I revisited the site which has some pretty bizarre audio and what did I hear? Not the Beach Boys after all! It’s klezmer music—that Ashkenazi Jewish-gypsy sound with violin, accordion, cimbalom, clarinet and tuba. It was the music Jews heard during the pogroms of Russia and Eastern Europe, all of which were overseen by the Gazpacho Police, Hitler’s private army of Mexican cooks.
Serendipity is my favorite explanation of things that can’t be explained. For instance, what else could explain the discovery of a new FRB, the onset of the Atlantic hurricane season, and the end of morel mushroom season all happening at the same time? Serendipity!
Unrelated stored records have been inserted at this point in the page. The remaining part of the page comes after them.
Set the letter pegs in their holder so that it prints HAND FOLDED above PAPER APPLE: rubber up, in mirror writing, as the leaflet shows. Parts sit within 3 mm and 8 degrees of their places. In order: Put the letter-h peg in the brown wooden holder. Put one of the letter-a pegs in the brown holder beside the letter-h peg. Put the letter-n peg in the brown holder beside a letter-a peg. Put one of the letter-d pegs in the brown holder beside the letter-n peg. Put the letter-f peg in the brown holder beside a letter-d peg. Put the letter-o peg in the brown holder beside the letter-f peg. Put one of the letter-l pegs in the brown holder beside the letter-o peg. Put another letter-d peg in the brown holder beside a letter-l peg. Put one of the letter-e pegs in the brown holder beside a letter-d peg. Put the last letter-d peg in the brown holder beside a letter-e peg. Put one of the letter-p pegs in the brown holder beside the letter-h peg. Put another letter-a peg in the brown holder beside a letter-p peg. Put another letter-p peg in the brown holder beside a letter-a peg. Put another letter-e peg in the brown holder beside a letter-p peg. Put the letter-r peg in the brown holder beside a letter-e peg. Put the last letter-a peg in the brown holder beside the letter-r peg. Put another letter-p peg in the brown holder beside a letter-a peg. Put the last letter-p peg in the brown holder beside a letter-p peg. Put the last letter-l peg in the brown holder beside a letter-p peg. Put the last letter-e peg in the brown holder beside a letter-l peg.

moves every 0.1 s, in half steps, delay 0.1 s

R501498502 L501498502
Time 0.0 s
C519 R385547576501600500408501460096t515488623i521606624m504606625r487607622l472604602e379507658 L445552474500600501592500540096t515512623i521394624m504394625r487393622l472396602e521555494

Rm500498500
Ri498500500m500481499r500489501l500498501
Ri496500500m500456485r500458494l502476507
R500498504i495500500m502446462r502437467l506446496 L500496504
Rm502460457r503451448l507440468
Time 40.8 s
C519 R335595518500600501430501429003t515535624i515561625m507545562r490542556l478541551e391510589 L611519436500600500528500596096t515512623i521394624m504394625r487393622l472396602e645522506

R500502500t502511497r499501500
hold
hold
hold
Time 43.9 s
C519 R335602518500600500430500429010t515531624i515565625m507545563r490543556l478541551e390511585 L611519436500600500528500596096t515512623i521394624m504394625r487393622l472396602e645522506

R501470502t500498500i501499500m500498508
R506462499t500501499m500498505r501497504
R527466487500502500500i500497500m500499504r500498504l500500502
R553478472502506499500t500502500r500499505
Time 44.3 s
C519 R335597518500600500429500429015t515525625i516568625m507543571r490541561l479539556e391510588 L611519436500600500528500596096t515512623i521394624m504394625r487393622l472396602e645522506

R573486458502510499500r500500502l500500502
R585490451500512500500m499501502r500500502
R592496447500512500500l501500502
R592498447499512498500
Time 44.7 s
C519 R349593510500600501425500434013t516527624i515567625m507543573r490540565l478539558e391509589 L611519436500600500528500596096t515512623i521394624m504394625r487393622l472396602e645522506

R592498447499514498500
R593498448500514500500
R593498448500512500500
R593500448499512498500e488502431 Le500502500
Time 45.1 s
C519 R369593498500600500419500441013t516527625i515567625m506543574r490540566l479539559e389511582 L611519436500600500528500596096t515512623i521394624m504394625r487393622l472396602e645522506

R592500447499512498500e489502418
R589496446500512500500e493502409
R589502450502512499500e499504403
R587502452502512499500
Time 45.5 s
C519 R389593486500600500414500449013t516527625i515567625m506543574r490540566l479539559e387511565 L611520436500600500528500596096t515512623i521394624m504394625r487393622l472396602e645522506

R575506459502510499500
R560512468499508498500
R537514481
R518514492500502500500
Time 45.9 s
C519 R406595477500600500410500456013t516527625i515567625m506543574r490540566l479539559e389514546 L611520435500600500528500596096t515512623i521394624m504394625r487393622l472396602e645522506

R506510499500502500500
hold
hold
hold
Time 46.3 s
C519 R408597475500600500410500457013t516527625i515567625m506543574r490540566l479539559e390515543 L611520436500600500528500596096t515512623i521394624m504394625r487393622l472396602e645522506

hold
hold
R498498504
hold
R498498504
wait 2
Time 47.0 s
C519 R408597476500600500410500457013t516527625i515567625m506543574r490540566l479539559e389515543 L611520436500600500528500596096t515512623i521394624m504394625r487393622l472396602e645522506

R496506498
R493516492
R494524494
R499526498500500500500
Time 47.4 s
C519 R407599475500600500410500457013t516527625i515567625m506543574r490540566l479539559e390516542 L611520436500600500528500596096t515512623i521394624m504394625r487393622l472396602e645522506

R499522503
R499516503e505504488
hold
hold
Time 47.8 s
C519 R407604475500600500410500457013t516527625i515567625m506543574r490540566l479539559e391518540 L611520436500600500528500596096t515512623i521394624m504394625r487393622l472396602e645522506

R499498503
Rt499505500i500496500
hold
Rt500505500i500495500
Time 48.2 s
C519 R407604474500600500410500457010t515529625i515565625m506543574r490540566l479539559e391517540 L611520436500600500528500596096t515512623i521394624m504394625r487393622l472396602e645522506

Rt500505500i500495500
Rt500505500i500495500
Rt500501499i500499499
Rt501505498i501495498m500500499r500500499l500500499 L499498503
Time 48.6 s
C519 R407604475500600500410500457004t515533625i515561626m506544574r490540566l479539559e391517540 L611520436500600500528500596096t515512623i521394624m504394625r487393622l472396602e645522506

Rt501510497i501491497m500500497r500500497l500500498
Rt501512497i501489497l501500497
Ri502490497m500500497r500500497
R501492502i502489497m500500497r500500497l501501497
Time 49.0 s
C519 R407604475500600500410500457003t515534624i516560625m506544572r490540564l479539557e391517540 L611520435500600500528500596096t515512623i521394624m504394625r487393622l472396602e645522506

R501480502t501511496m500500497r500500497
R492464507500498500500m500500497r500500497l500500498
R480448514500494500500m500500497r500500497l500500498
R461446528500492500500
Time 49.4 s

The National Oceanic Atmospheric Climate Prediction Center (NOAA) released the hurricane season outlook for this year. They’re predicting an above-average season for the seventh-consecutive year, with 14 to 21 named storms. They predict that six to ten of those will become hurricanes, and that there should be between three to six major hurricanes with winds 111 mph (179 kph) or higher.
World Meteorological Organization (WMO) generates and maintains the list of hurricane names. This year the names are: Alex, Bonnie, Colin, Danielle, Earl, Fiona, Gaston, Hermine, Ian, Julia, Karl, Lisa, Martin, Nicole, Owen, Paula, Richard, Shary, Tobias, Virginie and Walter.
Fascinating, huh?
As for morels, I used to have unbathed foragers come to the kitchen door at my restaurant in their aged Subarus with freshly harvested morel mushrooms—which are only bested in flavor by chanterelles, which sounds like the name of a doo wop group.
Alas, the season has ended, and I’ve not had one morel. It saddens me.
Photo illustration by Courtney A. Liska
Morels with Angel Hair
The nutty flavor and gentle texture of morel mushrooms can enhance most anything: crostini, a garnish for beef, pork or chicken, the base for a delicate pasta or a hearty risotto.
Carefully wash the morels and pat dry. Slice them into bite-size pieces and saute in olive oil and butter until slightly browned. Remove from pan. Add a clove of garlic and a splash or two of golden cream sherry. When the sherry has reduced, return mushrooms to pan. Add a splash of heavy cream and some Parmesan cheese. Serve with angel hair pasta.